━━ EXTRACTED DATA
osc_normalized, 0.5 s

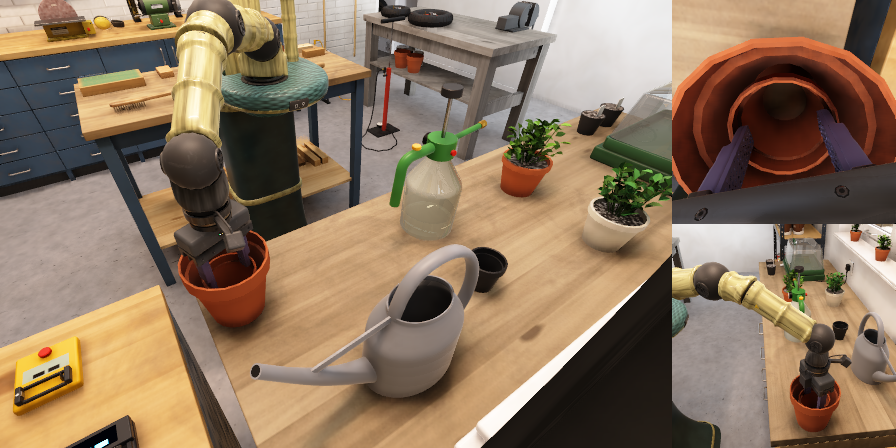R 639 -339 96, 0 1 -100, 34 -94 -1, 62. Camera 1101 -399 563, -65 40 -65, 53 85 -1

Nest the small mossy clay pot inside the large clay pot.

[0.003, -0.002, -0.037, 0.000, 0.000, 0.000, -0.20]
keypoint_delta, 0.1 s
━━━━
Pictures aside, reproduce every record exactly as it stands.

osc_normalized, 0.5 s

R 639 -339 96, 0 1 -100, 34 -94 -1, 62. Camera 1101 -399 563, -65 40 -65, 53 85 -1

Nest the small mossy clay pot inside the large clay pot.

[0.003, -0.002, -0.037, 0.000, 0.000, 0.000, -0.20]
keypoint_delta, 0.1 s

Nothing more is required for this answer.